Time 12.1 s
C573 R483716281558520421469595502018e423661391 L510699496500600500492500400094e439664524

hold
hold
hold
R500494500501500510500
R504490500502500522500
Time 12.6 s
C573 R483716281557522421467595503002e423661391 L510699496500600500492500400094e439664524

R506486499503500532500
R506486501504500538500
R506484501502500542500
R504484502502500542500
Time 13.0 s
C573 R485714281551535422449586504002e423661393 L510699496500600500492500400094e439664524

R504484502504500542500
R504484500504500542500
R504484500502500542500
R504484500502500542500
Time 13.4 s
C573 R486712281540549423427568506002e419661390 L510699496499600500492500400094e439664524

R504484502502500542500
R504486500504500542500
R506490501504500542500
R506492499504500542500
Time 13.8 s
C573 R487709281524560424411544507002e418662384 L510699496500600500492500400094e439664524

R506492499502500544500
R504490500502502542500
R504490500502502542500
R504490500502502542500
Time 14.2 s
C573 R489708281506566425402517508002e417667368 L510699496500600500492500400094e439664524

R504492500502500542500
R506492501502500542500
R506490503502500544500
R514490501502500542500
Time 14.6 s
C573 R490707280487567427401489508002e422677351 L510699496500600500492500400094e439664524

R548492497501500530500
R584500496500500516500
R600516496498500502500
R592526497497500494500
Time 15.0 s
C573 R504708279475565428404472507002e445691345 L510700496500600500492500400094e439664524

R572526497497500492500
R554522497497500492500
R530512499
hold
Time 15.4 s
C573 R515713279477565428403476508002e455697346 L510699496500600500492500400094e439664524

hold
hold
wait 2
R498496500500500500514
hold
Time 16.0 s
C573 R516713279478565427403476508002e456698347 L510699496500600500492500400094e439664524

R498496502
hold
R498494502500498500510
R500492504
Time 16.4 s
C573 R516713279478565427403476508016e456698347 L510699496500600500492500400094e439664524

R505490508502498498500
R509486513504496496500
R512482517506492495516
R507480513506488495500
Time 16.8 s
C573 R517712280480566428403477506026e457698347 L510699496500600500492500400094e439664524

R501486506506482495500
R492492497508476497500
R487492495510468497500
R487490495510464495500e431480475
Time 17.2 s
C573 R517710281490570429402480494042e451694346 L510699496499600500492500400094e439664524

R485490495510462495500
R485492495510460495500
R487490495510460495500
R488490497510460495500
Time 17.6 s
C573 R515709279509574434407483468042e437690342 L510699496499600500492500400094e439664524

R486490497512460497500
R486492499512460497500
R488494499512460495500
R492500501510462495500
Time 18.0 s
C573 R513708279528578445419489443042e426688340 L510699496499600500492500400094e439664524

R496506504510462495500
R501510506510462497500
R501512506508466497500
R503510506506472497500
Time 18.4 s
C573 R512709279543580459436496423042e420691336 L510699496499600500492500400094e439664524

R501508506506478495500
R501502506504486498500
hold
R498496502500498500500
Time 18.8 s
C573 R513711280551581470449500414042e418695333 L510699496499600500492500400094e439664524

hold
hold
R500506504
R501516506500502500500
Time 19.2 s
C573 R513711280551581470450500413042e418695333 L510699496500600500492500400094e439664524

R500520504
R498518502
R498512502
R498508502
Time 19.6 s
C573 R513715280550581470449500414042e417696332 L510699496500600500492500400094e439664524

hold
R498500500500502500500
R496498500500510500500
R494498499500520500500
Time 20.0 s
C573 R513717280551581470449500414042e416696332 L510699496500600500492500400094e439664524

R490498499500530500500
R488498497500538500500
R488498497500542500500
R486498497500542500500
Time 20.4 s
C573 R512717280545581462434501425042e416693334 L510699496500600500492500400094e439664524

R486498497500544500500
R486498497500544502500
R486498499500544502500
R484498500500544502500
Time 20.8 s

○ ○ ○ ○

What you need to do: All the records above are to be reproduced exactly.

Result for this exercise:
Time 12.1 s
C573 R483716281558520421469595502018e423661391 L510699496500600500492500400094e439664524

hold
hold
hold
R500494500501500510500
R504490500502500522500
Time 12.6 s
C573 R483716281557522421467595503002e423661391 L510699496500600500492500400094e439664524

R506486499503500532500
R506486501504500538500
R506484501502500542500
R504484502502500542500
Time 13.0 s
C573 R485714281551535422449586504002e423661393 L510699496500600500492500400094e439664524

R504484502504500542500
R504484500504500542500
R504484500502500542500
R504484500502500542500
Time 13.4 s
C573 R486712281540549423427568506002e419661390 L510699496499600500492500400094e439664524

R504484502502500542500
R504486500504500542500
R506490501504500542500
R506492499504500542500
Time 13.8 s
C573 R487709281524560424411544507002e418662384 L510699496500600500492500400094e439664524

R506492499502500544500
R504490500502502542500
R504490500502502542500
R504490500502502542500
Time 14.2 s
C573 R489708281506566425402517508002e417667368 L510699496500600500492500400094e439664524

R504492500502500542500
R506492501502500542500
R506490503502500544500
R514490501502500542500
Time 14.6 s
C573 R490707280487567427401489508002e422677351 L510699496500600500492500400094e439664524

R548492497501500530500
R584500496500500516500
R600516496498500502500
R592526497497500494500
Time 15.0 s
C573 R504708279475565428404472507002e445691345 L510700496500600500492500400094e439664524

R572526497497500492500
R554522497497500492500
R530512499
hold
Time 15.4 s
C573 R515713279477565428403476508002e455697346 L510699496500600500492500400094e439664524

hold
hold
wait 2
R498496500500500500514
hold
Time 16.0 s
C573 R516713279478565427403476508002e456698347 L510699496500600500492500400094e439664524

R498496502
hold
R498494502500498500510
R500492504
Time 16.4 s
C573 R516713279478565427403476508016e456698347 L510699496500600500492500400094e439664524

R505490508502498498500
R509486513504496496500
R512482517506492495516
R507480513506488495500
Time 16.8 s
C573 R517712280480566428403477506026e457698347 L510699496500600500492500400094e439664524

R501486506506482495500
R492492497508476497500
R487492495510468497500
R487490495510464495500e431480475
Time 17.2 s
C573 R517710281490570429402480494042e451694346 L510699496499600500492500400094e439664524

R485490495510462495500
R485492495510460495500
R487490495510460495500
R488490497510460495500
Time 17.6 s
C573 R515709279509574434407483468042e437690342 L510699496499600500492500400094e439664524

R486490497512460497500
R486492499512460497500
R488494499512460495500
R492500501510462495500
Time 18.0 s
C573 R513708279528578445419489443042e426688340 L510699496499600500492500400094e439664524

R496506504510462495500
R501510506510462497500
R501512506508466497500
R503510506506472497500
Time 18.4 s
C573 R512709279543580459436496423042e420691336 L510699496499600500492500400094e439664524

R501508506506478495500
R501502506504486498500
hold
R498496502500498500500
Time 18.8 s
C573 R513711280551581470449500414042e418695333 L510699496499600500492500400094e439664524

hold
hold
R500506504
R501516506500502500500
Time 19.2 s
C573 R513711280551581470450500413042e418695333 L510699496500600500492500400094e439664524

R500520504
R498518502
R498512502
R498508502
Time 19.6 s
C573 R513715280550581470449500414042e417696332 L510699496500600500492500400094e439664524

hold
R498500500500502500500
R496498500500510500500
R494498499500520500500
Time 20.0 s
C573 R513717280551581470449500414042e416696332 L510699496500600500492500400094e439664524

R490498499500530500500
R488498497500538500500
R488498497500542500500
R486498497500542500500
Time 20.4 s
C573 R512717280545581462434501425042e416693334 L510699496500600500492500400094e439664524

R486498497500544500500
R486498497500544502500
R486498499500544502500
R484498500500544502500
Time 20.8 s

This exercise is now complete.